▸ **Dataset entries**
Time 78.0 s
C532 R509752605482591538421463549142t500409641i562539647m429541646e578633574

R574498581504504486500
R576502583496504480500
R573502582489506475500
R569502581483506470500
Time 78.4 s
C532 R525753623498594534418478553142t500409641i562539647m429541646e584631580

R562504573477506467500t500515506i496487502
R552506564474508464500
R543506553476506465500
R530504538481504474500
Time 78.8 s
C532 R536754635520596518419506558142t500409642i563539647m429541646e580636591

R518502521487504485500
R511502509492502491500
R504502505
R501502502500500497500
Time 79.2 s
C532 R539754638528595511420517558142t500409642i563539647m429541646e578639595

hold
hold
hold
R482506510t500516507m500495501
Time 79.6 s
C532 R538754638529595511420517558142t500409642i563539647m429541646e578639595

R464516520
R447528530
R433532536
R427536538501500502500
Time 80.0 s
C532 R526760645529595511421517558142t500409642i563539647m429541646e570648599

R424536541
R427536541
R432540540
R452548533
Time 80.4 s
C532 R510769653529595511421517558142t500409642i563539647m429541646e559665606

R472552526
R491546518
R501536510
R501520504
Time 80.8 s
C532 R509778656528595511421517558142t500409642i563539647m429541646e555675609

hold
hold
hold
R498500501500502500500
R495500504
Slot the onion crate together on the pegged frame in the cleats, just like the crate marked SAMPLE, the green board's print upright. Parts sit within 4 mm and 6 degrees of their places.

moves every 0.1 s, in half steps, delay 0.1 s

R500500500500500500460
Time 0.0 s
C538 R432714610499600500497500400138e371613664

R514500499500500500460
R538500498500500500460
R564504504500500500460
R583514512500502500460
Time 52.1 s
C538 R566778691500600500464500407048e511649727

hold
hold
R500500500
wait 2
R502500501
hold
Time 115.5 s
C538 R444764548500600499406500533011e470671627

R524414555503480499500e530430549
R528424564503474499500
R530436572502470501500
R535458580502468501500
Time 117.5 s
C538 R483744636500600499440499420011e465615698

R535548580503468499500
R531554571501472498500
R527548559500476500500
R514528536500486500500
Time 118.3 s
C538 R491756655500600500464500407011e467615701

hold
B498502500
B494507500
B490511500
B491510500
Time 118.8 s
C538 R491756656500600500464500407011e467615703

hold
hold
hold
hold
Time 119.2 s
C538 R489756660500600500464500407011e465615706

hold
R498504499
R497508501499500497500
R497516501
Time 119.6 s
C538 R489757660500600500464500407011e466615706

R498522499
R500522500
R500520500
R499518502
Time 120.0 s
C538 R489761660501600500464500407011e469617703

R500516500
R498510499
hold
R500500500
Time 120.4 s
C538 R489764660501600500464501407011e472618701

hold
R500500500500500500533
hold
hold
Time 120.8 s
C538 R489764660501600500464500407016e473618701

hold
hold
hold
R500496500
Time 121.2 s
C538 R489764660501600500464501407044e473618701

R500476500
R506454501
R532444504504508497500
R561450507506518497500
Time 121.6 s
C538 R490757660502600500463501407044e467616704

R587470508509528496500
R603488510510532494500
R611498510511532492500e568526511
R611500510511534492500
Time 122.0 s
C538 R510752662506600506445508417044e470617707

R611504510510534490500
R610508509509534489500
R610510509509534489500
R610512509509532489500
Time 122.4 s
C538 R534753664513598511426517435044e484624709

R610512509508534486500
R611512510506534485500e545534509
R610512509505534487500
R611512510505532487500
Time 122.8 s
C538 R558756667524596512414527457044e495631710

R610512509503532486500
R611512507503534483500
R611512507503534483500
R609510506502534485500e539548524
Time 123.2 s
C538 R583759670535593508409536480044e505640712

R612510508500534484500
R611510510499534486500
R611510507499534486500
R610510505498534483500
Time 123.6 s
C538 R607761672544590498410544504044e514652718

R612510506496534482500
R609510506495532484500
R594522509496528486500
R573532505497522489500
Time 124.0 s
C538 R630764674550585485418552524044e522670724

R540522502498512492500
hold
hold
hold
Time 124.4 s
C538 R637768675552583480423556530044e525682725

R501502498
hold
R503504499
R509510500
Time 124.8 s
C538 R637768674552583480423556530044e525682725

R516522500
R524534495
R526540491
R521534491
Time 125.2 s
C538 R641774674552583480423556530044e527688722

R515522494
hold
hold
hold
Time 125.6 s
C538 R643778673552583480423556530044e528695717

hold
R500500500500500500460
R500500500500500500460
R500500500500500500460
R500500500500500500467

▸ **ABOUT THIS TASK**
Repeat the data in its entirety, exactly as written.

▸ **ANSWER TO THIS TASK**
Time 78.0 s
C532 R509752605482591538421463549142t500409641i562539647m429541646e578633574

R574498581504504486500
R576502583496504480500
R573502582489506475500
R569502581483506470500
Time 78.4 s
C532 R525753623498594534418478553142t500409641i562539647m429541646e584631580

R562504573477506467500t500515506i496487502
R552506564474508464500
R543506553476506465500
R530504538481504474500
Time 78.8 s
C532 R536754635520596518419506558142t500409642i563539647m429541646e580636591

R518502521487504485500
R511502509492502491500
R504502505
R501502502500500497500
Time 79.2 s
C532 R539754638528595511420517558142t500409642i563539647m429541646e578639595

hold
hold
hold
R482506510t500516507m500495501
Time 79.6 s
C532 R538754638529595511420517558142t500409642i563539647m429541646e578639595

R464516520
R447528530
R433532536
R427536538501500502500
Time 80.0 s
C532 R526760645529595511421517558142t500409642i563539647m429541646e570648599

R424536541
R427536541
R432540540
R452548533
Time 80.4 s
C532 R510769653529595511421517558142t500409642i563539647m429541646e559665606

R472552526
R491546518
R501536510
R501520504
Time 80.8 s
C532 R509778656528595511421517558142t500409642i563539647m429541646e555675609

hold
hold
hold
R498500501500502500500
R495500504
Slot the onion crate together on the pegged frame in the cleats, just like the crate marked SAMPLE, the green board's print upright. Parts sit within 4 mm and 6 degrees of their places.

moves every 0.1 s, in half steps, delay 0.1 s

R500500500500500500460
Time 0.0 s
C538 R432714610499600500497500400138e371613664

R514500499500500500460
R538500498500500500460
R564504504500500500460
R583514512500502500460
Time 52.1 s
C538 R566778691500600500464500407048e511649727

hold
hold
R500500500
wait 2
R502500501
hold
Time 115.5 s
C538 R444764548500600499406500533011e470671627

R524414555503480499500e530430549
R528424564503474499500
R530436572502470501500
R535458580502468501500
Time 117.5 s
C538 R483744636500600499440499420011e465615698

R535548580503468499500
R531554571501472498500
R527548559500476500500
R514528536500486500500
Time 118.3 s
C538 R491756655500600500464500407011e467615701

hold
B498502500
B494507500
B490511500
B491510500
Time 118.8 s
C538 R491756656500600500464500407011e467615703

hold
hold
hold
hold
Time 119.2 s
C538 R489756660500600500464500407011e465615706

hold
R498504499
R497508501499500497500
R497516501
Time 119.6 s
C538 R489757660500600500464500407011e466615706

R498522499
R500522500
R500520500
R499518502
Time 120.0 s
C538 R489761660501600500464500407011e469617703

R500516500
R498510499
hold
R500500500
Time 120.4 s
C538 R489764660501600500464501407011e472618701

hold
R500500500500500500533
hold
hold
Time 120.8 s
C538 R489764660501600500464500407016e473618701

hold
hold
hold
R500496500
Time 121.2 s
C538 R489764660501600500464501407044e473618701

R500476500
R506454501
R532444504504508497500
R561450507506518497500
Time 121.6 s
C538 R490757660502600500463501407044e467616704

R587470508509528496500
R603488510510532494500
R611498510511532492500e568526511
R611500510511534492500
Time 122.0 s
C538 R510752662506600506445508417044e470617707

R611504510510534490500
R610508509509534489500
R610510509509534489500
R610512509509532489500
Time 122.4 s
C538 R534753664513598511426517435044e484624709

R610512509508534486500
R611512510506534485500e545534509
R610512509505534487500
R611512510505532487500
Time 122.8 s
C538 R558756667524596512414527457044e495631710

R610512509503532486500
R611512507503534483500
R611512507503534483500
R609510506502534485500e539548524
Time 123.2 s
C538 R583759670535593508409536480044e505640712

R612510508500534484500
R611510510499534486500
R611510507499534486500
R610510505498534483500
Time 123.6 s
C538 R607761672544590498410544504044e514652718

R612510506496534482500
R609510506495532484500
R594522509496528486500
R573532505497522489500
Time 124.0 s
C538 R630764674550585485418552524044e522670724

R540522502498512492500
hold
hold
hold
Time 124.4 s
C538 R637768675552583480423556530044e525682725

R501502498
hold
R503504499
R509510500
Time 124.8 s
C538 R637768674552583480423556530044e525682725

R516522500
R524534495
R526540491
R521534491
Time 125.2 s
C538 R641774674552583480423556530044e527688722

R515522494
hold
hold
hold
Time 125.6 s
C538 R643778673552583480423556530044e528695717

hold
R500500500500500500460
R500500500500500500460
R500500500500500500460
R500500500500500500467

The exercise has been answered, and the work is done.